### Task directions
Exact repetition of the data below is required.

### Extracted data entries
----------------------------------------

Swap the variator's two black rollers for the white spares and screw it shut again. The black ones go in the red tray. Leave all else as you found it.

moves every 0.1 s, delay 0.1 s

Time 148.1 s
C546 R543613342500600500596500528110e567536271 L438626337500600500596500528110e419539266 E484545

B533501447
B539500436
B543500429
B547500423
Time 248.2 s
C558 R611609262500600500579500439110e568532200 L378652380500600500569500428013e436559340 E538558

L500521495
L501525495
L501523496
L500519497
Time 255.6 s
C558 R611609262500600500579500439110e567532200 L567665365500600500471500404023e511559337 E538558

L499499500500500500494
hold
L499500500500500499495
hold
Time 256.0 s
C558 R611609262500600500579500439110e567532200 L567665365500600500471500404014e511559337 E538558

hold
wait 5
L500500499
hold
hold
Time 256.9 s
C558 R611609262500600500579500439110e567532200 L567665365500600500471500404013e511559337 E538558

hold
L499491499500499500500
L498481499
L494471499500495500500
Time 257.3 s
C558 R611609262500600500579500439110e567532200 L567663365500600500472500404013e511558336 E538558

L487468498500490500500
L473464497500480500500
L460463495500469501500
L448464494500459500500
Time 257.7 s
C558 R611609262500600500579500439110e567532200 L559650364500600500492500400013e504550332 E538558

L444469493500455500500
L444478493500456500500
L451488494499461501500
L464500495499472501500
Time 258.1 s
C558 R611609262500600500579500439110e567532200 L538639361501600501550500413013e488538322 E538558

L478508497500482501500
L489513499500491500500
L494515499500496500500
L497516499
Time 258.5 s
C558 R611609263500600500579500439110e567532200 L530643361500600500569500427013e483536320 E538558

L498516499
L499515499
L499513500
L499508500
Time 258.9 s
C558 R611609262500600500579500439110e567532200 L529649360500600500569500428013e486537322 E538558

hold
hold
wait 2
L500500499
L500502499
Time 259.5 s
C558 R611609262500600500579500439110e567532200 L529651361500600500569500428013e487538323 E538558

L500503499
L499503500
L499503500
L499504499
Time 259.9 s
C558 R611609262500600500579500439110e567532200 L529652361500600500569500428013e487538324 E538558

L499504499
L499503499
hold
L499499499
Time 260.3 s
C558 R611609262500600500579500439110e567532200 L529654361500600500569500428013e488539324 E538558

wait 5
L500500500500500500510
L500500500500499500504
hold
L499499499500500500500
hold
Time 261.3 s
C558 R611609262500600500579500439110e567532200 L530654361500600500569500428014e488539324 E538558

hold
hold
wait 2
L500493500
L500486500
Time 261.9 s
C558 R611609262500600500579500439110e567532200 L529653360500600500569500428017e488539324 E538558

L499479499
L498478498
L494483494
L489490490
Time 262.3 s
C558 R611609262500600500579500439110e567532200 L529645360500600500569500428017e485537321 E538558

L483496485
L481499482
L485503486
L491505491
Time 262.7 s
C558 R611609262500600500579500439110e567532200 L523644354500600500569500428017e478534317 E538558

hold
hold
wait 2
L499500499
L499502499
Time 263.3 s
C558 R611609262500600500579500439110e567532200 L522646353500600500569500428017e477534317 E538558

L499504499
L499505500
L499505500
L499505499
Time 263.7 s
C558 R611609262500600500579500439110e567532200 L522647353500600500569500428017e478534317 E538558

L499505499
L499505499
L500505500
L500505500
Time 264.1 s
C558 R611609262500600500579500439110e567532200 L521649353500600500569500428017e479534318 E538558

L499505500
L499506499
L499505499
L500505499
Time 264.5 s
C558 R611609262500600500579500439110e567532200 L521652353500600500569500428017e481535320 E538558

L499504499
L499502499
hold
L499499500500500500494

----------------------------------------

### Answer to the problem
Swap the variator's two black rollers for the white spares and screw it shut again. The black ones go in the red tray. Leave all else as you found it.

moves every 0.1 s, delay 0.1 s

Time 148.1 s
C546 R543613342500600500596500528110e567536271 L438626337500600500596500528110e419539266 E484545

B533501447
B539500436
B543500429
B547500423
Time 248.2 s
C558 R611609262500600500579500439110e568532200 L378652380500600500569500428013e436559340 E538558

L500521495
L501525495
L501523496
L500519497
Time 255.6 s
C558 R611609262500600500579500439110e567532200 L567665365500600500471500404023e511559337 E538558

L499499500500500500494
hold
L499500500500500499495
hold
Time 256.0 s
C558 R611609262500600500579500439110e567532200 L567665365500600500471500404014e511559337 E538558

hold
wait 5
L500500499
hold
hold
Time 256.9 s
C558 R611609262500600500579500439110e567532200 L567665365500600500471500404013e511559337 E538558

hold
L499491499500499500500
L498481499
L494471499500495500500
Time 257.3 s
C558 R611609262500600500579500439110e567532200 L567663365500600500472500404013e511558336 E538558

L487468498500490500500
L473464497500480500500
L460463495500469501500
L448464494500459500500
Time 257.7 s
C558 R611609262500600500579500439110e567532200 L559650364500600500492500400013e504550332 E538558

L444469493500455500500
L444478493500456500500
L451488494499461501500
L464500495499472501500
Time 258.1 s
C558 R611609262500600500579500439110e567532200 L538639361501600501550500413013e488538322 E538558

L478508497500482501500
L489513499500491500500
L494515499500496500500
L497516499
Time 258.5 s
C558 R611609263500600500579500439110e567532200 L530643361500600500569500427013e483536320 E538558

L498516499
L499515499
L499513500
L499508500
Time 258.9 s
C558 R611609262500600500579500439110e567532200 L529649360500600500569500428013e486537322 E538558

hold
hold
wait 2
L500500499
L500502499
Time 259.5 s
C558 R611609262500600500579500439110e567532200 L529651361500600500569500428013e487538323 E538558

L500503499
L499503500
L499503500
L499504499
Time 259.9 s
C558 R611609262500600500579500439110e567532200 L529652361500600500569500428013e487538324 E538558

L499504499
L499503499
hold
L499499499
Time 260.3 s
C558 R611609262500600500579500439110e567532200 L529654361500600500569500428013e488539324 E538558

wait 5
L500500500500500500510
L500500500500499500504
hold
L499499499500500500500
hold
Time 261.3 s
C558 R611609262500600500579500439110e567532200 L530654361500600500569500428014e488539324 E538558

hold
hold
wait 2
L500493500
L500486500
Time 261.9 s
C558 R611609262500600500579500439110e567532200 L529653360500600500569500428017e488539324 E538558

L499479499
L498478498
L494483494
L489490490
Time 262.3 s
C558 R611609262500600500579500439110e567532200 L529645360500600500569500428017e485537321 E538558

L483496485
L481499482
L485503486
L491505491
Time 262.7 s
C558 R611609262500600500579500439110e567532200 L523644354500600500569500428017e478534317 E538558

hold
hold
wait 2
L499500499
L499502499
Time 263.3 s
C558 R611609262500600500579500439110e567532200 L522646353500600500569500428017e477534317 E538558

L499504499
L499505500
L499505500
L499505499
Time 263.7 s
C558 R611609262500600500579500439110e567532200 L522647353500600500569500428017e478534317 E538558

L499505499
L499505499
L500505500
L500505500
Time 264.1 s
C558 R611609262500600500579500439110e567532200 L521649353500600500569500428017e479534318 E538558

L499505500
L499506499
L499505499
L500505499
Time 264.5 s
C558 R611609262500600500579500439110e567532200 L521652353500600500569500428017e481535320 E538558

L499504499
L499502499
hold
L499499500500500500494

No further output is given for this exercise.